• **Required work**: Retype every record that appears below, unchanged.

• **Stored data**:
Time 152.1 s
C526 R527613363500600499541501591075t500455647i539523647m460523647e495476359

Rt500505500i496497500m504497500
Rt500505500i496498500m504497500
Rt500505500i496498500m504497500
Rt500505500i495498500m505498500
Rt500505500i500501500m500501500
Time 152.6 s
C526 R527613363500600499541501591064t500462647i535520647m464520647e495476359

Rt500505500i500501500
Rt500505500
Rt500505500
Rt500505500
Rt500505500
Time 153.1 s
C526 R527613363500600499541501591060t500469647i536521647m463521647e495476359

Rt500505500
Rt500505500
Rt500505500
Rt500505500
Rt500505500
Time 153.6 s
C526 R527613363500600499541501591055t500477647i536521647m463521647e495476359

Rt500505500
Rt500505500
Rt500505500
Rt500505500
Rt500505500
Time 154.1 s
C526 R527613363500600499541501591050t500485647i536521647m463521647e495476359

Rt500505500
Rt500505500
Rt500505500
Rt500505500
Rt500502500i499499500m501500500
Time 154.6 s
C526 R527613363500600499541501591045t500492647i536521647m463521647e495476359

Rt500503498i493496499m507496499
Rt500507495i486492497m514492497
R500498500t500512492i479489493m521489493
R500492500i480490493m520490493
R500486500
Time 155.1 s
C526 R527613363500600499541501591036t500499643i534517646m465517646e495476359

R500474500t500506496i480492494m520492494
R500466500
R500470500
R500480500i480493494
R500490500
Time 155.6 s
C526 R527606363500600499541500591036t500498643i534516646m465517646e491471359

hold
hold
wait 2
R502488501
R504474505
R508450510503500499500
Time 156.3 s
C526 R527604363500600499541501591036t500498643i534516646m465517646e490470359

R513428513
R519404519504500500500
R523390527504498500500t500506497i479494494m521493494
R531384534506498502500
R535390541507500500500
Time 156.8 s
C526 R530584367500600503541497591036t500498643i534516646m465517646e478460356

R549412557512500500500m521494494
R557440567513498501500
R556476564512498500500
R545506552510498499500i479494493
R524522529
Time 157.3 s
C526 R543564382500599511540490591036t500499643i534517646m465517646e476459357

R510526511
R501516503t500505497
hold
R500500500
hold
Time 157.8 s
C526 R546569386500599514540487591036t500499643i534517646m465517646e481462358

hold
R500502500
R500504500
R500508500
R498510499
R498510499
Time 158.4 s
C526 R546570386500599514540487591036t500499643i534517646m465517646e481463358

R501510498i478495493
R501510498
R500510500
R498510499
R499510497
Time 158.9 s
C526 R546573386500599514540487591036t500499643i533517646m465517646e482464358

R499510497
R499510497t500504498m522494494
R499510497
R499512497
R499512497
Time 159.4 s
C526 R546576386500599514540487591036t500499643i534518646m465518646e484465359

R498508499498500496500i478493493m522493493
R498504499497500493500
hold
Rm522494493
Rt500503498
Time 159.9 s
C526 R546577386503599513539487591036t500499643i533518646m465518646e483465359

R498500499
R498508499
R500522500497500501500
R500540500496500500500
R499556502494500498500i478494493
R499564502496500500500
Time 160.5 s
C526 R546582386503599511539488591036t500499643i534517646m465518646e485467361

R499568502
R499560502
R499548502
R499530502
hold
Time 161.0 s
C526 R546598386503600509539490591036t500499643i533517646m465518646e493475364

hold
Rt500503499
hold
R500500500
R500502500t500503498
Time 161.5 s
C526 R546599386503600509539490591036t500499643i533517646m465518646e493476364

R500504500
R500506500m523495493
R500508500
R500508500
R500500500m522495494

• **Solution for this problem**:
Time 152.1 s
C526 R527613363500600499541501591075t500455647i539523647m460523647e495476359

Rt500505500i496497500m504497500
Rt500505500i496498500m504497500
Rt500505500i496498500m504497500
Rt500505500i495498500m505498500
Rt500505500i500501500m500501500
Time 152.6 s
C526 R527613363500600499541501591064t500462647i535520647m464520647e495476359

Rt500505500i500501500
Rt500505500
Rt500505500
Rt500505500
Rt500505500
Time 153.1 s
C526 R527613363500600499541501591060t500469647i536521647m463521647e495476359

Rt500505500
Rt500505500
Rt500505500
Rt500505500
Rt500505500
Time 153.6 s
C526 R527613363500600499541501591055t500477647i536521647m463521647e495476359

Rt500505500
Rt500505500
Rt500505500
Rt500505500
Rt500505500
Time 154.1 s
C526 R527613363500600499541501591050t500485647i536521647m463521647e495476359

Rt500505500
Rt500505500
Rt500505500
Rt500505500
Rt500502500i499499500m501500500
Time 154.6 s
C526 R527613363500600499541501591045t500492647i536521647m463521647e495476359

Rt500503498i493496499m507496499
Rt500507495i486492497m514492497
R500498500t500512492i479489493m521489493
R500492500i480490493m520490493
R500486500
Time 155.1 s
C526 R527613363500600499541501591036t500499643i534517646m465517646e495476359

R500474500t500506496i480492494m520492494
R500466500
R500470500
R500480500i480493494
R500490500
Time 155.6 s
C526 R527606363500600499541500591036t500498643i534516646m465517646e491471359

hold
hold
wait 2
R502488501
R504474505
R508450510503500499500
Time 156.3 s
C526 R527604363500600499541501591036t500498643i534516646m465517646e490470359

R513428513
R519404519504500500500
R523390527504498500500t500506497i479494494m521493494
R531384534506498502500
R535390541507500500500
Time 156.8 s
C526 R530584367500600503541497591036t500498643i534516646m465517646e478460356

R549412557512500500500m521494494
R557440567513498501500
R556476564512498500500
R545506552510498499500i479494493
R524522529
Time 157.3 s
C526 R543564382500599511540490591036t500499643i534517646m465517646e476459357

R510526511
R501516503t500505497
hold
R500500500
hold
Time 157.8 s
C526 R546569386500599514540487591036t500499643i534517646m465517646e481462358

hold
R500502500
R500504500
R500508500
R498510499
R498510499
Time 158.4 s
C526 R546570386500599514540487591036t500499643i534517646m465517646e481463358

R501510498i478495493
R501510498
R500510500
R498510499
R499510497
Time 158.9 s
C526 R546573386500599514540487591036t500499643i533517646m465517646e482464358

R499510497
R499510497t500504498m522494494
R499510497
R499512497
R499512497
Time 159.4 s
C526 R546576386500599514540487591036t500499643i534518646m465518646e484465359

R498508499498500496500i478493493m522493493
R498504499497500493500
hold
Rm522494493
Rt500503498
Time 159.9 s
C526 R546577386503599513539487591036t500499643i533518646m465518646e483465359

R498500499
R498508499
R500522500497500501500
R500540500496500500500
R499556502494500498500i478494493
R499564502496500500500
Time 160.5 s
C526 R546582386503599511539488591036t500499643i534517646m465518646e485467361

R499568502
R499560502
R499548502
R499530502
hold
Time 161.0 s
C526 R546598386503600509539490591036t500499643i533517646m465518646e493475364

hold
Rt500503499
hold
R500500500
R500502500t500503498
Time 161.5 s
C526 R546599386503600509539490591036t500499643i533517646m465518646e493476364

R500504500
R500506500m523495493
R500508500
R500508500
R500500500m522495494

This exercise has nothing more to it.